Affects males and females equally
Common onset:
5–7 years old or puberty
Abrupt onset
Type 1 Diabetes Mellitus (T1D) - Etiology
Autoimmune process destroys islet (beta) cells
Associated with genetic markers:
HLA-DR3 and HLA-DR4
Increased risk:
Family history (siblings)
T1D - Pathophysiology
↓/No insulin
Glucose cannot enter cells
→ Hyperglycemia (↑ blood glucose)
Kidneys respond:
Glucose spills into urine (glycosuria) when > ~160 mg/dL
→ Polyuria (↑ urination)
Fluid loss → Dehydration
→ Polydipsia (↑ thirst)
Cells starved of glucose:
Body breaks down fat & protein
Fat breakdown → Ketones
→ Ketoacidosis (DKA)
Electrolyte shifts:
Loss of potassium & phosphate
T1D - CM
Polyuria (frequent urination; may present as bed-wetting)
Polydipsia (excessive thirst)
Polyphagia (increased hunger)
Weight loss (despite eating)
Fatigue
Blurred vision
Mood/behavior changes
Dehydration
Signs of ketoacidosis (severe cases)
T1D - Complications (Untreated)
Diabetic ketoacidosis (DKA)
Electrolyte imbalance
Severe dehydration
Growth failure (short stature, underweight)
T1D - Management Overview
Insulin therapy (lifelong)
Carbohydrate counting
Blood glucose monitoring
General foot care
Key Features vs Type 2
Requires insulin (oral meds ineffective)
Abrupt onset
Weight loss (not obesity)
Possible “honeymoon period”
Temporary remission (1–12 months after diagnosis)
Type 1 vs Type 2
Category | Type 1 Diabetes | Type 2 Diabetes |
|---|---|---|
Age at Onset | 5–7 years or puberty | 40–65 years (can occur in adolescents—MODY) |
Onset | Abrupt | Gradual |
Weight Changes | Marked weight loss (early sign) | Associated with obesity |
Polydipsia | Present | Present |
Polyphagia | Present | Not typical |
Polyuria | Present (may begin as bed-wetting) | Present |
Fatigue | Present (↓ school performance) | Present |
Blurred Vision | Present | Present |
Mood Changes | Present (behavior issues possible) | Present |
Therapy | Insulin required (oral meds ineffective) | Diet, oral meds, or insulin |
Nutrition | Carb counting + glucose monitoring | Weight control + balanced diet |
Skin/Foot Care | Basic care | Meticulous care required |
Remission | Honeymoon period (1–12 months) | None |
T1D - Assessment (Clinical Signs)
Abrupt onset of symptoms
Polydipsia (increased thirst)
Polyuria (increased urination)
May present as enuresis (bed-wetting) in toilet-trained child
Dehydration
May lead to constipation
In severe cases:
Child may present in coma due to:
Hyperglycemia
Ketoacidosis
T1D - Laboratory Findings
Random plasma glucose > 200 mg/dL
Glycosuria (glucose in urine)
Normal Blood Glucose Ranges (Children with T1D)

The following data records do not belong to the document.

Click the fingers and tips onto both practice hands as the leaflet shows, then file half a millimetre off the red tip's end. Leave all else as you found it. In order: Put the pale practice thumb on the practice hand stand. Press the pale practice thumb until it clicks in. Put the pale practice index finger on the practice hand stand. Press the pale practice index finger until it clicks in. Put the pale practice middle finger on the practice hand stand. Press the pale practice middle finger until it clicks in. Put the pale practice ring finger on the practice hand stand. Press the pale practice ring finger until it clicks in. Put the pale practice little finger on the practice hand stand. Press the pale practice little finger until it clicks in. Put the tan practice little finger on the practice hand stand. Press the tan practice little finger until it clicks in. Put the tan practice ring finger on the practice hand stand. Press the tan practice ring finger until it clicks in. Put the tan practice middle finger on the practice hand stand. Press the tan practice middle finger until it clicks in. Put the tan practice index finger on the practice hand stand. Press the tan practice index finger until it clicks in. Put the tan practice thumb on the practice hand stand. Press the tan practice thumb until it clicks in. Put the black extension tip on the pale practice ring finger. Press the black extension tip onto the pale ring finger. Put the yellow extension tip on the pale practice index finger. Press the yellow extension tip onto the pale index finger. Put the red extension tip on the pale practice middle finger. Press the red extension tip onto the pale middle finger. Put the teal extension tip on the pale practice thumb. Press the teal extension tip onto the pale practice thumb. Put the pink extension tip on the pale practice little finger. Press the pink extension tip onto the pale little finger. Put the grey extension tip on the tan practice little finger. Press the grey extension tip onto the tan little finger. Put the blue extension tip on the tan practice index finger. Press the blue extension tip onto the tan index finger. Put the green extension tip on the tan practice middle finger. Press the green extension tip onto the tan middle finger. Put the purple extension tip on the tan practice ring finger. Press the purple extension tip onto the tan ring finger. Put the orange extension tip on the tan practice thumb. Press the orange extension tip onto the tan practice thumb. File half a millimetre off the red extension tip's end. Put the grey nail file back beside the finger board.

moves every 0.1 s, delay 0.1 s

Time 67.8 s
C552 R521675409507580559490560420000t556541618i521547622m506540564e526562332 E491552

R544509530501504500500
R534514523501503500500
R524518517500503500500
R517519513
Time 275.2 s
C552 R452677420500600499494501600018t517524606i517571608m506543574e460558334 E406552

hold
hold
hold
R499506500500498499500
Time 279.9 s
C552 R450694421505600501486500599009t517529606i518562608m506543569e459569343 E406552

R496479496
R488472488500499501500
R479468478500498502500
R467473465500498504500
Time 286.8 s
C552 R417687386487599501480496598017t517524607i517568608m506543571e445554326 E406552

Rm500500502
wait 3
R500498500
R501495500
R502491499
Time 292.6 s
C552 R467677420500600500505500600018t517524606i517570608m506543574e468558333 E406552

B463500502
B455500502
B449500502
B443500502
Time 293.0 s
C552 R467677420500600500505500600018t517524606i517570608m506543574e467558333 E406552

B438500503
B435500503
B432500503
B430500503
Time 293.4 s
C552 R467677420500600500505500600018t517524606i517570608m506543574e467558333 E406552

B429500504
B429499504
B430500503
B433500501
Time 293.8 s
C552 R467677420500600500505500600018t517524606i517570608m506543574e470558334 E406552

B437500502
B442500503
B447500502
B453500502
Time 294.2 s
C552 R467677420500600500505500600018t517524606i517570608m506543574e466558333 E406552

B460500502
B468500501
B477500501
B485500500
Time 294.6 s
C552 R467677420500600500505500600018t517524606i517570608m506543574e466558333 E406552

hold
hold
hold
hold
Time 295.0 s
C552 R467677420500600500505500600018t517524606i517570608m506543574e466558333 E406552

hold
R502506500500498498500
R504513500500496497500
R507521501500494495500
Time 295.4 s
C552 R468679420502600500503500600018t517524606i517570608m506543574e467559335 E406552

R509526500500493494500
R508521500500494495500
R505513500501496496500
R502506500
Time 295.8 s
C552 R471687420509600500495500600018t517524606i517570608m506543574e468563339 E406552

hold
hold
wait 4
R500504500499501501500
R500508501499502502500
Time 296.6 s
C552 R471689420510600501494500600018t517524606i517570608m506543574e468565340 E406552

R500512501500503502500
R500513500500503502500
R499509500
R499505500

Timing | Glucose Level (mg/dL) |
|---|---|
Before meals | 70–110 |
1 hour after meals | 90–180 |
2 hours after meals | 80–150 |
2 a.m. – 4 a.m. | 70–120 |
T1D - Diagnostic Criteria (Confirm on 2 Occasions)
Symptoms + random glucose > 200 mg/dL
Fasting glucose > 126 mg/dL
2-hour GTT glucose > 200 mg/dL
Glucose Tolerance Test (GTT)
Procedure:
8-hour fasting
Drink glucose solution
Blood drawn:
Baseline (fasting)
1 hour
2 hours
GTT - Important Nursing Considerations
GTT can be difficult for children:
Fasting
Sweet solution
Multiple blood draws
Use:
Topical anesthetic (EMLA) to reduce pain
Do NOT draw blood from IV line
IV fluids containing glucose → false high results
T1D - Blood Tests
Acid–Base & Respiratory Status
pH
PCO₂ (partial pressure of carbon dioxide)
Helps assess acidosis (DKA)
Electrolytes
Sodium (Na⁺)
Potassium (K⁺)
Imbalances common in diabetic ketoacidosis
Glycosylated Hemoglobin (HbA1c)
Measures average blood glucose over past 3–4 months
Based on RBC lifespan (~120 days)
Normal (nondiabetic):
1.8–4.0
> 6.0 = chronic hyperglycemia
White Blood Cell (WBC) Count
May be elevated
Even without infection
Due to stress response (DKA)
Still must assess for infection
Common trigger of diabetic crisis
Infection Workup
Nose and throat cultures
To identify possible infection trigger
Electrocardiogram (ECG)
Done if low potassium
Looks for:
T-wave abnormalities
Signs of potassium imbalance
T1D - Overall Treatment Components (5)
Insulin administration
Nutrition regulation
Exercise regulation
Stress management
Blood glucose & urine ketone monitoring
Initial Management (Hospitalization)
~3-day hospital stay
Focus:
Stabilization
Extensive education (child + caregivers)
Initial Insulin Therapy (Emergency Phase)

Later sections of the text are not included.